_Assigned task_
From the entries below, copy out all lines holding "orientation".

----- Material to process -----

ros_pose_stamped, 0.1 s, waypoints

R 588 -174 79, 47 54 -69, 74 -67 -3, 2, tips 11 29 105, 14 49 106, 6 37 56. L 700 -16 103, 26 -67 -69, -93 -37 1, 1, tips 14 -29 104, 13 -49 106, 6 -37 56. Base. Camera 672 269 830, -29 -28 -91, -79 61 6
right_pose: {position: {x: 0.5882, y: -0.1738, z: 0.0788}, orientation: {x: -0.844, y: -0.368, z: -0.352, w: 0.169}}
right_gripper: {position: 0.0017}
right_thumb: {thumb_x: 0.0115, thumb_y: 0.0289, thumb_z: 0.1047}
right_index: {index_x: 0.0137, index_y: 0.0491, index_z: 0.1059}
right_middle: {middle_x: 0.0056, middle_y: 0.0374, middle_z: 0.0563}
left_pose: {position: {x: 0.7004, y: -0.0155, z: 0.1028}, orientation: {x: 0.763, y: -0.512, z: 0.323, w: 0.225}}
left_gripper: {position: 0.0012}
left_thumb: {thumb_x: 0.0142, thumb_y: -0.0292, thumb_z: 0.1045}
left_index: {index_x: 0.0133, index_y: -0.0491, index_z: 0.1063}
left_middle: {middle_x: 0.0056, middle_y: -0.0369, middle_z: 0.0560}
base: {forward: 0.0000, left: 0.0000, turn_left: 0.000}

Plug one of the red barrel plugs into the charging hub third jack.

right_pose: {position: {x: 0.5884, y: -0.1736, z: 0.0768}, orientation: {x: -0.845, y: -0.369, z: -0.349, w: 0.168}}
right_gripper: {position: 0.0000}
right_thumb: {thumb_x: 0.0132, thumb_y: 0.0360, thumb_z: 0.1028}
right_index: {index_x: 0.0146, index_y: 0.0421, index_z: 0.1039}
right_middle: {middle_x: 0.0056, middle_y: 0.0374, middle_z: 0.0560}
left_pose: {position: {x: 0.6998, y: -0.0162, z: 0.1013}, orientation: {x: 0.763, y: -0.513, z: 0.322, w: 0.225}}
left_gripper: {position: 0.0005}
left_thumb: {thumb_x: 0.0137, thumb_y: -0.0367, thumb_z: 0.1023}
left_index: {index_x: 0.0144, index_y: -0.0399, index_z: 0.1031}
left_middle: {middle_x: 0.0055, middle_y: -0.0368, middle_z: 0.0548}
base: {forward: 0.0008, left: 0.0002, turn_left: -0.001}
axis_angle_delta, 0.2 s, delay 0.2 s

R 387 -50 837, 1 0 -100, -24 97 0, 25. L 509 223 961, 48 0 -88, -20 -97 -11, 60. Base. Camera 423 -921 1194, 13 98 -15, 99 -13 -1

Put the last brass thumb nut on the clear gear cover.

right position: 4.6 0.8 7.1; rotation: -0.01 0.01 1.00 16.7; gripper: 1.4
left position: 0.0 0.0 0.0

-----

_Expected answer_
right_pose: {position: {x: 0.5882, y: -0.1738, z: 0.0788}, orientation: {x: -0.844, y: -0.368, z: -0.352, w: 0.169}}
left_pose: {position: {x: 0.7004, y: -0.0155, z: 0.1028}, orientation: {x: 0.763, y: -0.512, z: 0.323, w: 0.225}}
right_pose: {position: {x: 0.5884, y: -0.1736, z: 0.0768}, orientation: {x: -0.845, y: -0.369, z: -0.349, w: 0.168}}
left_pose: {position: {x: 0.6998, y: -0.0162, z: 0.1013}, orientation: {x: 0.763, y: -0.513, z: 0.322, w: 0.225}}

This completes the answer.